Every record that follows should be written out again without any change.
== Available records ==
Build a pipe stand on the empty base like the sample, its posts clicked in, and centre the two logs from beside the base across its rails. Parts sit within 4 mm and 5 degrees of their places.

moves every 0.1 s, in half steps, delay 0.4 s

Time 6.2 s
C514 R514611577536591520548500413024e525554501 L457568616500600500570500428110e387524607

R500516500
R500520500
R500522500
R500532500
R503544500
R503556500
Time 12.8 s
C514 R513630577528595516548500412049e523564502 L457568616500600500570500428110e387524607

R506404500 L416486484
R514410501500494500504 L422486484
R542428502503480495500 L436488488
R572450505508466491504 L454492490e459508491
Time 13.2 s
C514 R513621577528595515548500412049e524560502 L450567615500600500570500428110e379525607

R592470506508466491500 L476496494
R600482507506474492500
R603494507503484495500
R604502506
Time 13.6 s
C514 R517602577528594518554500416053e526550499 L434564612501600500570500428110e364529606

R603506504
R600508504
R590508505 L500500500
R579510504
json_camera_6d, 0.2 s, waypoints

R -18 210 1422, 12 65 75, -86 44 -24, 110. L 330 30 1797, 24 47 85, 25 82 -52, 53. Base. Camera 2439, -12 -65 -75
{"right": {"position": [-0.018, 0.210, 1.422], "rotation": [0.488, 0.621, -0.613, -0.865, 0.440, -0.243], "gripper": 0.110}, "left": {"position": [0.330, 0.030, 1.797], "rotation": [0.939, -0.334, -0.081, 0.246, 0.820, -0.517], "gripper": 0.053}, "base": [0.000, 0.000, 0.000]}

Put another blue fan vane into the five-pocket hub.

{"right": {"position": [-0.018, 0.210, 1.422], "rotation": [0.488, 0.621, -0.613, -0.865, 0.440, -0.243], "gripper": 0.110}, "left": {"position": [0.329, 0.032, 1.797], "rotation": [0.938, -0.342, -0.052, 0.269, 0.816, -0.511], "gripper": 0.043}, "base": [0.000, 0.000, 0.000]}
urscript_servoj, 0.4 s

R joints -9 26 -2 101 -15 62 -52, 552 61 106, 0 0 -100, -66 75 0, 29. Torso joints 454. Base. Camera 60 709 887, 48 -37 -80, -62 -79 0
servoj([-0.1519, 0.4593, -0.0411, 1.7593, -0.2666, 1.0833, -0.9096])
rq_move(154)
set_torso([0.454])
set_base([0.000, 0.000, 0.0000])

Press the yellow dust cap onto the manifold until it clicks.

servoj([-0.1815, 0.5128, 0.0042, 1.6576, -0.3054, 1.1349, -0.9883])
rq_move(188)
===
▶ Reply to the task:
Build a pipe stand on the empty base like the sample, its posts clicked in, and centre the two logs from beside the base across its rails. Parts sit within 4 mm and 5 degrees of their places.

moves every 0.1 s, in half steps, delay 0.4 s

Time 6.2 s
C514 R514611577536591520548500413024e525554501 L457568616500600500570500428110e387524607

R500516500
R500520500
R500522500
R500532500
R503544500
R503556500
Time 12.8 s
C514 R513630577528595516548500412049e523564502 L457568616500600500570500428110e387524607

R506404500 L416486484
R514410501500494500504 L422486484
R542428502503480495500 L436488488
R572450505508466491504 L454492490e459508491
Time 13.2 s
C514 R513621577528595515548500412049e524560502 L450567615500600500570500428110e379525607

R592470506508466491500 L476496494
R600482507506474492500
R603494507503484495500
R604502506
Time 13.6 s
C514 R517602577528594518554500416053e526550499 L434564612501600500570500428110e364529606

R603506504
R600508504
R590508505 L500500500
R579510504
json_camera_6d, 0.2 s, waypoints

R -18 210 1422, 12 65 75, -86 44 -24, 110. L 330 30 1797, 24 47 85, 25 82 -52, 53. Base. Camera 2439, -12 -65 -75
{"right": {"position": [-0.018, 0.210, 1.422], "rotation": [0.488, 0.621, -0.613, -0.865, 0.440, -0.243], "gripper": 0.110}, "left": {"position": [0.330, 0.030, 1.797], "rotation": [0.939, -0.334, -0.081, 0.246, 0.820, -0.517], "gripper": 0.053}, "base": [0.000, 0.000, 0.000]}

Put another blue fan vane into the five-pocket hub.

{"right": {"position": [-0.018, 0.210, 1.422], "rotation": [0.488, 0.621, -0.613, -0.865, 0.440, -0.243], "gripper": 0.110}, "left": {"position": [0.329, 0.032, 1.797], "rotation": [0.938, -0.342, -0.052, 0.269, 0.816, -0.511], "gripper": 0.043}, "base": [0.000, 0.000, 0.000]}
urscript_servoj, 0.4 s

R joints -9 26 -2 101 -15 62 -52, 552 61 106, 0 0 -100, -66 75 0, 29. Torso joints 454. Base. Camera 60 709 887, 48 -37 -80, -62 -79 0
servoj([-0.1519, 0.4593, -0.0411, 1.7593, -0.2666, 1.0833, -0.9096])
rq_move(154)
set_torso([0.454])
set_base([0.000, 0.000, 0.0000])

Press the yellow dust cap onto the manifold until it clicks.

servoj([-0.1815, 0.5128, 0.0042, 1.6576, -0.3054, 1.1349, -0.9883])
rq_move(188)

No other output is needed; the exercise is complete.